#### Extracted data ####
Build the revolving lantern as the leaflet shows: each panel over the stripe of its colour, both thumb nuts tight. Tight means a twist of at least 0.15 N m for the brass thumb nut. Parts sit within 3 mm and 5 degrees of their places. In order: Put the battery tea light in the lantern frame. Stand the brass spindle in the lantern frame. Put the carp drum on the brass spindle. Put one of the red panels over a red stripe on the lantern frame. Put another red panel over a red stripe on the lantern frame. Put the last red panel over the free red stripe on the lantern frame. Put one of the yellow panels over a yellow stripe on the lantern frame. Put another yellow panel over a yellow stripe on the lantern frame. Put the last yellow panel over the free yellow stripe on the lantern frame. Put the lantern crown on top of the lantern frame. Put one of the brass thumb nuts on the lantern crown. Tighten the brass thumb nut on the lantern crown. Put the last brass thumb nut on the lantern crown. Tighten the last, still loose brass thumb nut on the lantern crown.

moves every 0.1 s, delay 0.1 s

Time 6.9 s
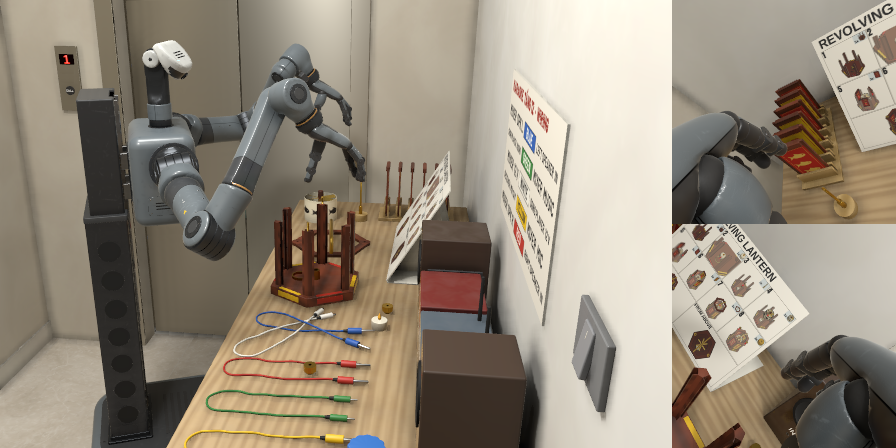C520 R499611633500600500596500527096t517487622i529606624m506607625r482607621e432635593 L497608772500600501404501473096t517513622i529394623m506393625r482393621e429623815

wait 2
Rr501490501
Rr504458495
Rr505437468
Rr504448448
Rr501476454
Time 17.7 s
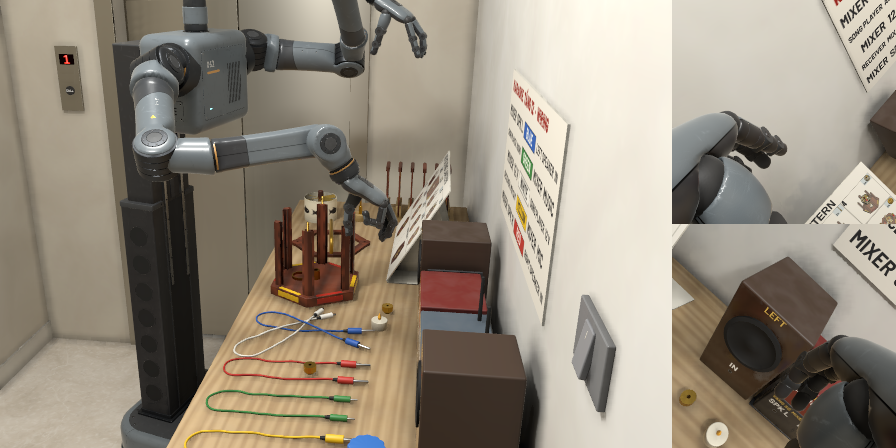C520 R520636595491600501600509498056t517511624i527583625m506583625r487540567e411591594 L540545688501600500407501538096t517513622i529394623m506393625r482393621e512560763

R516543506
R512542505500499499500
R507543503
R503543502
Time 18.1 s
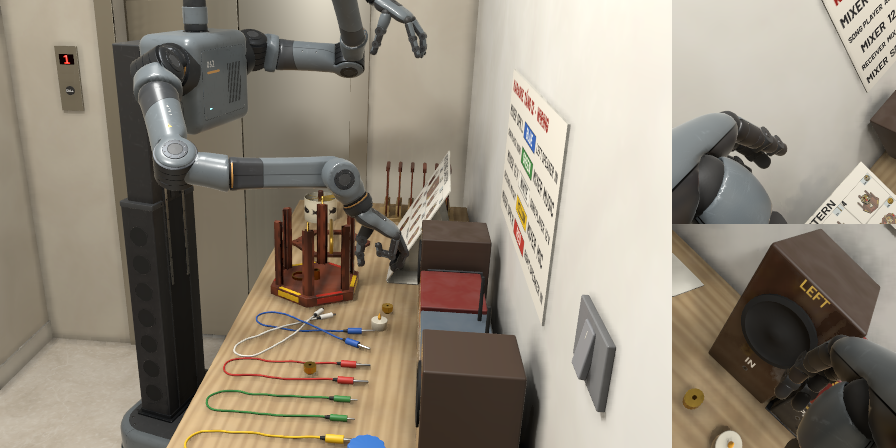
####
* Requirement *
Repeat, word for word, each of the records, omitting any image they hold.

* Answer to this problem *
Build the revolving lantern as the leaflet shows: each panel over the stripe of its colour, both thumb nuts tight. Tight means a twist of at least 0.15 N m for the brass thumb nut. Parts sit within 3 mm and 5 degrees of their places. In order: Put the battery tea light in the lantern frame. Stand the brass spindle in the lantern frame. Put the carp drum on the brass spindle. Put one of the red panels over a red stripe on the lantern frame. Put another red panel over a red stripe on the lantern frame. Put the last red panel over the free red stripe on the lantern frame. Put one of the yellow panels over a yellow stripe on the lantern frame. Put another yellow panel over a yellow stripe on the lantern frame. Put the last yellow panel over the free yellow stripe on the lantern frame. Put the lantern crown on top of the lantern frame. Put one of the brass thumb nuts on the lantern crown. Tighten the brass thumb nut on the lantern crown. Put the last brass thumb nut on the lantern crown. Tighten the last, still loose brass thumb nut on the lantern crown.

moves every 0.1 s, delay 0.1 s

Time 6.9 s
C520 R499611633500600500596500527096t517487622i529606624m506607625r482607621e432635593 L497608772500600501404501473096t517513622i529394623m506393625r482393621e429623815

wait 2
Rr501490501
Rr504458495
Rr505437468
Rr504448448
Rr501476454
Time 17.7 s
C520 R520636595491600501600509498056t517511624i527583625m506583625r487540567e411591594 L540545688501600500407501538096t517513622i529394623m506393625r482393621e512560763

R516543506
R512542505500499499500
R507543503
R503543502
Time 18.1 s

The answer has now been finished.